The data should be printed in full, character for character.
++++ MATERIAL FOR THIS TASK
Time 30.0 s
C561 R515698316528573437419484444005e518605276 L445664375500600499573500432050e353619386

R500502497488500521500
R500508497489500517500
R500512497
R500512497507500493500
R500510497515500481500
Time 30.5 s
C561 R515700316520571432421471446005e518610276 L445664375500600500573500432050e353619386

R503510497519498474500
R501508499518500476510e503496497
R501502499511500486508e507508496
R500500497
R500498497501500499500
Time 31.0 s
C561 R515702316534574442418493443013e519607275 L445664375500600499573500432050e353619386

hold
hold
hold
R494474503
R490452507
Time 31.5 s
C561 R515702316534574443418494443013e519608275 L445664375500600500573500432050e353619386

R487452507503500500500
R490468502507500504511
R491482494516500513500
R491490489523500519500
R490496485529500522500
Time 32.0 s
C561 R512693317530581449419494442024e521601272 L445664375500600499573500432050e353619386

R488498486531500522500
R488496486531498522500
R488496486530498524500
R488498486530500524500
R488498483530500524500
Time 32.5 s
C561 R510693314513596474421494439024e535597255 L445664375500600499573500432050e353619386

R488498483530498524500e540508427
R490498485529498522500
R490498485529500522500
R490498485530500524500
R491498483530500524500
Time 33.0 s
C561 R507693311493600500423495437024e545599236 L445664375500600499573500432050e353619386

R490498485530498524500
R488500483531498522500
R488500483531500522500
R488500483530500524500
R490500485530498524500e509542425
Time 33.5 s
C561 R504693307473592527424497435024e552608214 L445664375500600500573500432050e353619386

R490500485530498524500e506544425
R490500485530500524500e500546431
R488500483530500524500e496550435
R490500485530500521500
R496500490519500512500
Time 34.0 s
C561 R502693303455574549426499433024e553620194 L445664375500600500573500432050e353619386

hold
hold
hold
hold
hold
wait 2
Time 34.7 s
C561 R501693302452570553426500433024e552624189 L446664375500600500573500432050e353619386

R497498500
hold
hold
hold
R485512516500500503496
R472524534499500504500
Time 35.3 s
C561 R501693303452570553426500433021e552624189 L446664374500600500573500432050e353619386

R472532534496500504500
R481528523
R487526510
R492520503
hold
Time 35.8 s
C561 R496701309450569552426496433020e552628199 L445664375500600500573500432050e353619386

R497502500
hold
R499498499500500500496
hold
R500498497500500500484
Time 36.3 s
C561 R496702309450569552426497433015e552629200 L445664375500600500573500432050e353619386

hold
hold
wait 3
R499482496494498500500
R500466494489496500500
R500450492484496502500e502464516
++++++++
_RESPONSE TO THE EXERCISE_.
Time 30.0 s
C561 R515698316528573437419484444005e518605276 L445664375500600499573500432050e353619386

R500502497488500521500
R500508497489500517500
R500512497
R500512497507500493500
R500510497515500481500
Time 30.5 s
C561 R515700316520571432421471446005e518610276 L445664375500600500573500432050e353619386

R503510497519498474500
R501508499518500476510e503496497
R501502499511500486508e507508496
R500500497
R500498497501500499500
Time 31.0 s
C561 R515702316534574442418493443013e519607275 L445664375500600499573500432050e353619386

hold
hold
hold
R494474503
R490452507
Time 31.5 s
C561 R515702316534574443418494443013e519608275 L445664375500600500573500432050e353619386

R487452507503500500500
R490468502507500504511
R491482494516500513500
R491490489523500519500
R490496485529500522500
Time 32.0 s
C561 R512693317530581449419494442024e521601272 L445664375500600499573500432050e353619386

R488498486531500522500
R488496486531498522500
R488496486530498524500
R488498486530500524500
R488498483530500524500
Time 32.5 s
C561 R510693314513596474421494439024e535597255 L445664375500600499573500432050e353619386

R488498483530498524500e540508427
R490498485529498522500
R490498485529500522500
R490498485530500524500
R491498483530500524500
Time 33.0 s
C561 R507693311493600500423495437024e545599236 L445664375500600499573500432050e353619386

R490498485530498524500
R488500483531498522500
R488500483531500522500
R488500483530500524500
R490500485530498524500e509542425
Time 33.5 s
C561 R504693307473592527424497435024e552608214 L445664375500600500573500432050e353619386

R490500485530498524500e506544425
R490500485530500524500e500546431
R488500483530500524500e496550435
R490500485530500521500
R496500490519500512500
Time 34.0 s
C561 R502693303455574549426499433024e553620194 L445664375500600500573500432050e353619386

hold
hold
hold
hold
hold
wait 2
Time 34.7 s
C561 R501693302452570553426500433024e552624189 L446664375500600500573500432050e353619386

R497498500
hold
hold
hold
R485512516500500503496
R472524534499500504500
Time 35.3 s
C561 R501693303452570553426500433021e552624189 L446664374500600500573500432050e353619386

R472532534496500504500
R481528523
R487526510
R492520503
hold
Time 35.8 s
C561 R496701309450569552426496433020e552628199 L445664375500600500573500432050e353619386

R497502500
hold
R499498499500500500496
hold
R500498497500500500484
Time 36.3 s
C561 R496702309450569552426497433015e552629200 L445664375500600500573500432050e353619386

hold
hold
wait 3
R499482496494498500500
R500466494489496500500
R500450492484496502500e502464516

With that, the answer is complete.